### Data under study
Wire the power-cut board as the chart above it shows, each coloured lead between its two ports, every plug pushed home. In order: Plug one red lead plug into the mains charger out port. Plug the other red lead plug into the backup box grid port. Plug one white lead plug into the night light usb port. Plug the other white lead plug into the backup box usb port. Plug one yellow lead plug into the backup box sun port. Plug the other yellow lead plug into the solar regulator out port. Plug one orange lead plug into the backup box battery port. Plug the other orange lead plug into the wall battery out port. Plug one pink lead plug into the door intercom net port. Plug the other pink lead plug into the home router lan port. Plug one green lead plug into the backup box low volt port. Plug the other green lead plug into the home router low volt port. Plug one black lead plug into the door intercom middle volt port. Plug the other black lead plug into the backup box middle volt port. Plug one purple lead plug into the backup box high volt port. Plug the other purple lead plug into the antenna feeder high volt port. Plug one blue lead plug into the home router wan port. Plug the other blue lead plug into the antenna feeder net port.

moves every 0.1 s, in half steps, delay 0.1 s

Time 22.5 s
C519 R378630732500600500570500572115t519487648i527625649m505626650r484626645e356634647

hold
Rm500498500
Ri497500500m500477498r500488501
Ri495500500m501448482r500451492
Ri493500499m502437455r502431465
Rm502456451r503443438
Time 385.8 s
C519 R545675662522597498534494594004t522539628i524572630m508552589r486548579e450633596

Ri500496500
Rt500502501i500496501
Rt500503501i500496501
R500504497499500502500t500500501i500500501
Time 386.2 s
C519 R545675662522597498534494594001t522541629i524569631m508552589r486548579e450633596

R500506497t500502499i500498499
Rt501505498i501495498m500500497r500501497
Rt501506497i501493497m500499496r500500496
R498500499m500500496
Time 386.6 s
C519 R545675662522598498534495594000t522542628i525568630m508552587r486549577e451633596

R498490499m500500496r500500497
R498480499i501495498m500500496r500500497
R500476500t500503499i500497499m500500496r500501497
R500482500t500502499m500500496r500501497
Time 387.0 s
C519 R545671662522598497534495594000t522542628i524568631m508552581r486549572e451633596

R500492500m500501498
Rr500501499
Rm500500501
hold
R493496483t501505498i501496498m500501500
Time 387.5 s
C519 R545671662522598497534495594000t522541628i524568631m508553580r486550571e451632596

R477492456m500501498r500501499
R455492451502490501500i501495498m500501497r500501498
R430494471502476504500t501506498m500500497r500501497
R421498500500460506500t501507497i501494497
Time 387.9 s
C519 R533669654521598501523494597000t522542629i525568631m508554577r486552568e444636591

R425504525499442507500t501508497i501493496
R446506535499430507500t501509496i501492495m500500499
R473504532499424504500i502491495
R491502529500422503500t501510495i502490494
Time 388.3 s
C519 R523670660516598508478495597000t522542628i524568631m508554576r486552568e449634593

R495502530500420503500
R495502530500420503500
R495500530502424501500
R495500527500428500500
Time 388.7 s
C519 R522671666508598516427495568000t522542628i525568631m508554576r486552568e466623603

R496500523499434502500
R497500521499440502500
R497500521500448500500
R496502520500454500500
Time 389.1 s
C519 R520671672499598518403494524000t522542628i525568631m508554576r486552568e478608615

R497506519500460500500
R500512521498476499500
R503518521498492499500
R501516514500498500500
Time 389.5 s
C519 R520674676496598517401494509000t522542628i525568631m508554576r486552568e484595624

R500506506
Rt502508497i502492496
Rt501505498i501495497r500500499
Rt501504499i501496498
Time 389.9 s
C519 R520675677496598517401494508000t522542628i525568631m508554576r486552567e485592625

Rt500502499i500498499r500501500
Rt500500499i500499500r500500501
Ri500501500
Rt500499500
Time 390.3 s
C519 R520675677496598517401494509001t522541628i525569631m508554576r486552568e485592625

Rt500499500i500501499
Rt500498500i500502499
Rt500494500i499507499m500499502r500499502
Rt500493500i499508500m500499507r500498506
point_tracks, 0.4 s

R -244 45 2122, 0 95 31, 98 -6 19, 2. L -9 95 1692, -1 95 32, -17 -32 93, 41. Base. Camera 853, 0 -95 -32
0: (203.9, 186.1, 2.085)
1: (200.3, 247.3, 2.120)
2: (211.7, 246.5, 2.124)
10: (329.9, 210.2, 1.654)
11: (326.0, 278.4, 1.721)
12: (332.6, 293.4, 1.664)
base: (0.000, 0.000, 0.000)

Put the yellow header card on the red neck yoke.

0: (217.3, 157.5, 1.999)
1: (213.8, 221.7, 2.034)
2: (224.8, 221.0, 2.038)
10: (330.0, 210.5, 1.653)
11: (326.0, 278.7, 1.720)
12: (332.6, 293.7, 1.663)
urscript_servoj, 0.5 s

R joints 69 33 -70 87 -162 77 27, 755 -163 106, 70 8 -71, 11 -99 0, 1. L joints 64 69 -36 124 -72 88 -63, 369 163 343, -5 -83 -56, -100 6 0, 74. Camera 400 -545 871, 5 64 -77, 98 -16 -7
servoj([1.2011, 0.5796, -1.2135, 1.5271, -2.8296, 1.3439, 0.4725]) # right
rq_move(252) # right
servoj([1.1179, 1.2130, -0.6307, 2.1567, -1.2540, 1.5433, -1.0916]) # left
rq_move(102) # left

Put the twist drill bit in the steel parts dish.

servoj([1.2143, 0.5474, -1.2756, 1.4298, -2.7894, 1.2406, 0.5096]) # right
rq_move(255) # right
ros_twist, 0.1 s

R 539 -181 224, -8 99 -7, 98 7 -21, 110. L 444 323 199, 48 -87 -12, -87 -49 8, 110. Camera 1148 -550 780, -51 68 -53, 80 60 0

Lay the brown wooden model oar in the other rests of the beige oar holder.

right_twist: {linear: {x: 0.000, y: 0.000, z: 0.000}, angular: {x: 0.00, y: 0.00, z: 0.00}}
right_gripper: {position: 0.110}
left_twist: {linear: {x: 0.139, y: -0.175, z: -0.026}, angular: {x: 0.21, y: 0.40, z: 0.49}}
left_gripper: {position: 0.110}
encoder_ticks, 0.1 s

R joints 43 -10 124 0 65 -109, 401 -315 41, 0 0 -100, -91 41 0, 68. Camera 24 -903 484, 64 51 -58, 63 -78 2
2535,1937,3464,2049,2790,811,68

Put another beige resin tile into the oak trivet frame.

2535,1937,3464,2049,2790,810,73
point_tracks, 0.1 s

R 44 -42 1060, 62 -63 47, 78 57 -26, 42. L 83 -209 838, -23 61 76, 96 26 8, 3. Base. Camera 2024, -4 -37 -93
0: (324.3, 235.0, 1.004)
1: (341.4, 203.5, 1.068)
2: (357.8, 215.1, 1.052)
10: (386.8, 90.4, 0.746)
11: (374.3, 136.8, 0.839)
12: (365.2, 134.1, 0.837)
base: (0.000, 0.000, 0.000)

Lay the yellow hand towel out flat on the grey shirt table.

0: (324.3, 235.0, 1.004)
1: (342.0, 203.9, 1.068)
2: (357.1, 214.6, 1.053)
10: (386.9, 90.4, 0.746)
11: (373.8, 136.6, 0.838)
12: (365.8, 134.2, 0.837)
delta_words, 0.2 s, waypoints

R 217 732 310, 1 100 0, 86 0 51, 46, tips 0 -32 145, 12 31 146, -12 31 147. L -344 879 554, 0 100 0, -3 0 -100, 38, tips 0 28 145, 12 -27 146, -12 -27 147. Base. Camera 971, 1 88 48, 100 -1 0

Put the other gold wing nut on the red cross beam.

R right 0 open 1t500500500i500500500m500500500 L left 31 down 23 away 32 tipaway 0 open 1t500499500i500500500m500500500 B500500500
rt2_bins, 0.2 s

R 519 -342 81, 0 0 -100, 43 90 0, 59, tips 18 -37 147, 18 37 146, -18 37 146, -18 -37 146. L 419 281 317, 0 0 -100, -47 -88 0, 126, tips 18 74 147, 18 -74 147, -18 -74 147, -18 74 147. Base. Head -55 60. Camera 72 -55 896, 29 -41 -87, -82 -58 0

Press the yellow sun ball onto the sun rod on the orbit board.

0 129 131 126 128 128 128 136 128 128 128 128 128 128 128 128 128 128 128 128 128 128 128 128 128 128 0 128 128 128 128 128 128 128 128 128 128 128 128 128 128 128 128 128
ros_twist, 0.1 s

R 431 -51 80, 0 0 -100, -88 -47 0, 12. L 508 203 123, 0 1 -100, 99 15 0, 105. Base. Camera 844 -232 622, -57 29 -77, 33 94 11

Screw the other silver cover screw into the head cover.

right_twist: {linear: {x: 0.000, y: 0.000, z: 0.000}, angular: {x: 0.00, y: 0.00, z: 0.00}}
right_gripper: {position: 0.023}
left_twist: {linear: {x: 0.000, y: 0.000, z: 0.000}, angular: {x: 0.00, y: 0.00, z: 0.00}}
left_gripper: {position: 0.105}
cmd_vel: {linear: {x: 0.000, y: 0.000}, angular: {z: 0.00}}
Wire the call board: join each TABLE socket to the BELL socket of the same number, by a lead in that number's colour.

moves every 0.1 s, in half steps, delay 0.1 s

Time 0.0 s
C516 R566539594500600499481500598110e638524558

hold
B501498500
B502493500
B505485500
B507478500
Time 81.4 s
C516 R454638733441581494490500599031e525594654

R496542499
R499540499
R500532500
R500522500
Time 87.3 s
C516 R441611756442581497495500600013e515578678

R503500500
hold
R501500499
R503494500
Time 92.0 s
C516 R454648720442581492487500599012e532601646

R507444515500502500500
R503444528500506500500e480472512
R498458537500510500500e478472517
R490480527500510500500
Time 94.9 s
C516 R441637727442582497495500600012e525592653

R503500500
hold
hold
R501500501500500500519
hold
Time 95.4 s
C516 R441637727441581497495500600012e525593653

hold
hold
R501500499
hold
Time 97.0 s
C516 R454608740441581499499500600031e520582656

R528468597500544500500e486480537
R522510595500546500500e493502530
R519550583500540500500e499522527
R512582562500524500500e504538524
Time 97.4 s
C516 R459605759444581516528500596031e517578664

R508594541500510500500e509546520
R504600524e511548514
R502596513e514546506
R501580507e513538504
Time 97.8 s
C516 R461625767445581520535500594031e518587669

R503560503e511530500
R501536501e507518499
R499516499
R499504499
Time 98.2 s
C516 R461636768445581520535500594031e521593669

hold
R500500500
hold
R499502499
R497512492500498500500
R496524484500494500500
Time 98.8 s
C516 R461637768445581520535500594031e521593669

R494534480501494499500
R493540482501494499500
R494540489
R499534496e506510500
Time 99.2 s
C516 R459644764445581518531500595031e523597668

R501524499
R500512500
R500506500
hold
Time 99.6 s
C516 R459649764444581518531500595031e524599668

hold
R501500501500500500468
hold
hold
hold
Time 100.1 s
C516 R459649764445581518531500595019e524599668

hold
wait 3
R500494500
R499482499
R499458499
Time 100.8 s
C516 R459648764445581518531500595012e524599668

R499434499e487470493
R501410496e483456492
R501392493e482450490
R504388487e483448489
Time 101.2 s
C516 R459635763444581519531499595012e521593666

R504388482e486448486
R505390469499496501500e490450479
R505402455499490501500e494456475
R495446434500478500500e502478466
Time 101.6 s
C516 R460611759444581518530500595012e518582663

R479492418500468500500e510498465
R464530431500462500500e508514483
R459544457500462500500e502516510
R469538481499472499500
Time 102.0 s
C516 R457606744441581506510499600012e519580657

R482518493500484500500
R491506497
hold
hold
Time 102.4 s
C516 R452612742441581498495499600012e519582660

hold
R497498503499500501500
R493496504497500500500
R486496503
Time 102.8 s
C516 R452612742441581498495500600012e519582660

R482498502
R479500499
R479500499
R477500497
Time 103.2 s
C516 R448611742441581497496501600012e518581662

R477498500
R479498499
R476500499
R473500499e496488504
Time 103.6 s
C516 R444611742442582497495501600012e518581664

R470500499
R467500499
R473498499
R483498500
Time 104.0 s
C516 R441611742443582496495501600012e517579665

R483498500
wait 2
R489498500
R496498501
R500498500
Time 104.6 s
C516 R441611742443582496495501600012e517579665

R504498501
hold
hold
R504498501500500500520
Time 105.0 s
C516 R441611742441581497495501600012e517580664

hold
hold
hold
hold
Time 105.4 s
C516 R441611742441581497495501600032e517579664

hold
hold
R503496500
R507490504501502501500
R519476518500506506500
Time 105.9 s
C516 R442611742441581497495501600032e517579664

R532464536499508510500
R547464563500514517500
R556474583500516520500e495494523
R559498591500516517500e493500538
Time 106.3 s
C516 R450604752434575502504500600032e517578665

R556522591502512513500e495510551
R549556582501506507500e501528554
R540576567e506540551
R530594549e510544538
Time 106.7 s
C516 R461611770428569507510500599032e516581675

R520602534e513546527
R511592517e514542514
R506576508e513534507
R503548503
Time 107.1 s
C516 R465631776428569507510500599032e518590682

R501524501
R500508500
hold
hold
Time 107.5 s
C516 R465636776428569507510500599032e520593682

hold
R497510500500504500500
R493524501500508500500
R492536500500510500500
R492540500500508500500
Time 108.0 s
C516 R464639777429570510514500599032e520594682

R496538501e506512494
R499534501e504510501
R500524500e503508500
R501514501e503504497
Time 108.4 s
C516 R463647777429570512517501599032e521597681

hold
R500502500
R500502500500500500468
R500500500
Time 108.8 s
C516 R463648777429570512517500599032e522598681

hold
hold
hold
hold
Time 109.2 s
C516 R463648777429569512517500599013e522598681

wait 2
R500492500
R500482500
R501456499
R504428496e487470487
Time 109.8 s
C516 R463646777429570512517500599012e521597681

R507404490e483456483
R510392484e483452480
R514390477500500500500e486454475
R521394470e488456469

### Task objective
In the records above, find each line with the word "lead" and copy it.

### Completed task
Wire the power-cut board as the chart above it shows, each coloured lead between its two ports, every plug pushed home. In order: Plug one red lead plug into the mains charger out port. Plug the other red lead plug into the backup box grid port. Plug one white lead plug into the night light usb port. Plug the other white lead plug into the backup box usb port. Plug one yellow lead plug into the backup box sun port. Plug the other yellow lead plug into the solar regulator out port. Plug one orange lead plug into the backup box battery port. Plug the other orange lead plug into the wall battery out port. Plug one pink lead plug into the door intercom net port. Plug the other pink lead plug into the home router lan port. Plug one green lead plug into the backup box low volt port. Plug the other green lead plug into the home router low volt port. Plug one black lead plug into the door intercom middle volt port. Plug the other black lead plug into the backup box middle volt port. Plug one purple lead plug into the backup box high volt port. Plug the other purple lead plug into the antenna feeder high volt port. Plug one blue lead plug into the home router wan port. Plug the other blue lead plug into the antenna feeder net port.
Wire the call board: join each TABLE socket to the BELL socket of the same number, by a lead in that number's colour.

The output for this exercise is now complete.